# whisper_cpp
A thin Elixir wrapper around [`whisper-rs`](https://codeberg.org/tazz4843/whisper-rs),
the Rust bindings to [whisper.cpp](https://github.com/ggerganov/whisper.cpp).
It exposes whisper.cpp speech-to-text to the BEAM through a Rustler NIF: load a
model, hand it 16 kHz mono f32 PCM, get structured segments back. No subprocess,
no Python, no temporary files.
## Installation
```elixir
def deps do
[{:whisper_cpp, "~> 0.1.0"}]
end
```
Installation downloads a precompiled NIF for your target from the project's
GitHub releases - no Rust toolchain needed. Requires Elixir 1.19+.
## Usage
```elixir
{:ok, model} = WhisperCpp.load_model("models/ggml-large-v3.bin")
# Decode upstream (ffmpeg, bumblebee, ...) into 16 kHz mono f32 PCM:
# ffmpeg -i jfk.wav -f f32le -ac 1 -ar 16000 jfk.pcm
pcm = File.read!("jfk.pcm")
{:ok, %WhisperCpp.Transcription{text: text, segments: segs}} =
WhisperCpp.transcribe(model, {:pcm_f32, pcm}, language: "en")
IO.puts(text)
for s <- segs, do: IO.puts("[#{s.start}-#{s.end}] #{s.text}")
```
Audio is always `{:pcm_f32, binary}` - little-endian f32 samples, mono, 16 kHz,
normalised to `[-1.0, 1.0]`. The library does **not** decode WAV/MP3/etc;
decode upstream. `transcribe_slice/4` runs a `[start_s, end_s)` window of a
master PCM buffer and shifts the returned times back into the source timeline.

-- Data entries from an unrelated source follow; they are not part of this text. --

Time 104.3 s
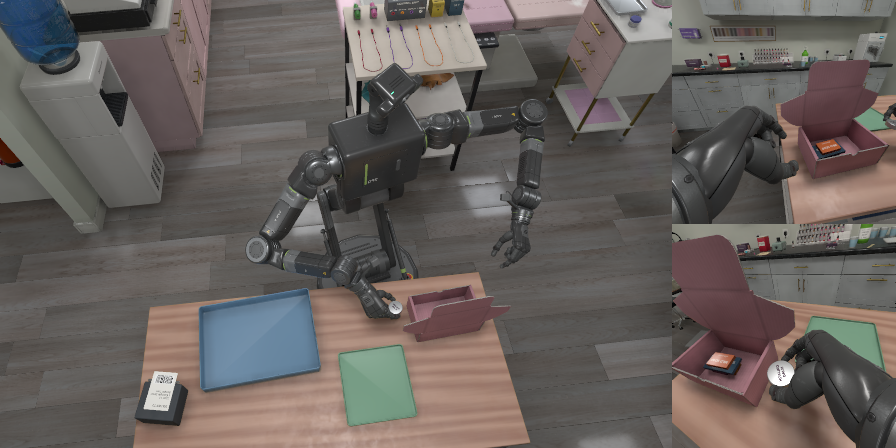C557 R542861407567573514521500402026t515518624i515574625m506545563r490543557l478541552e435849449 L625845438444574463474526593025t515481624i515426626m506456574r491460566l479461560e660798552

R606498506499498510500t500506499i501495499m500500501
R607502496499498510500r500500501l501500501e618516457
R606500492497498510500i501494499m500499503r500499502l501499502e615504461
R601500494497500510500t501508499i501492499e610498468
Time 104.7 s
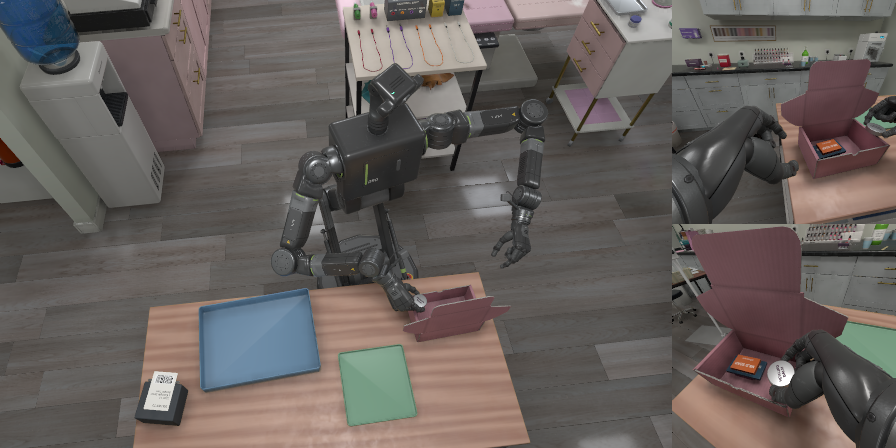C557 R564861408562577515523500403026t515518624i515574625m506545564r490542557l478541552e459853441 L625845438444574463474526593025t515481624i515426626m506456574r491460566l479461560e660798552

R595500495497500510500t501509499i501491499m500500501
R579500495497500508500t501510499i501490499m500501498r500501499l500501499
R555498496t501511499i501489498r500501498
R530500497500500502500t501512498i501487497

See [the docs](https://hexdocs.pm/whisper_cpp) for the full option list
(`:translate`, `:initial_prompt`, `:word_timestamps`, `:beam_size`,
`:n_threads`, cancellation, progress messages, ...) and error handling.
## Backends
CPU is always available. Pick one accelerator per build; the precompiled Hex
package ships CPU plus `cuda` / `hipblas` variants for Linux and Metal on Apple
Silicon, selected via `WHISPER_CPP_VARIANT`:
```bash
WHISPER_CPP_VARIANT=cuda mix deps.compile whisper_cpp
```
To build from source with any whisper-rs backend (`cuda`, `hipblas`, `vulkan`,
`metal`, `coreml`, `intel-sycl`, `openblas`, `openmp`):
```bash
WHISPER_CPP_BUILD=1 WHISPER_CPP_FEATURES=cuda mix compile
```
Source builds need a Rust toolchain, `cmake`, a C++17 compiler, and the
backend's own SDK (CUDA toolkit, ROCm, Vulkan SDK, ...).
## Testing
```bash
mix test # unit tests, no downloads
mix test --include integration # downloads ggml-tiny.en + JFK sample, real inference
```
## License
MIT. whisper.cpp is MIT-licensed; `whisper-rs` is public domain (Unlicense)
and vendors whisper.cpp, linking it statically.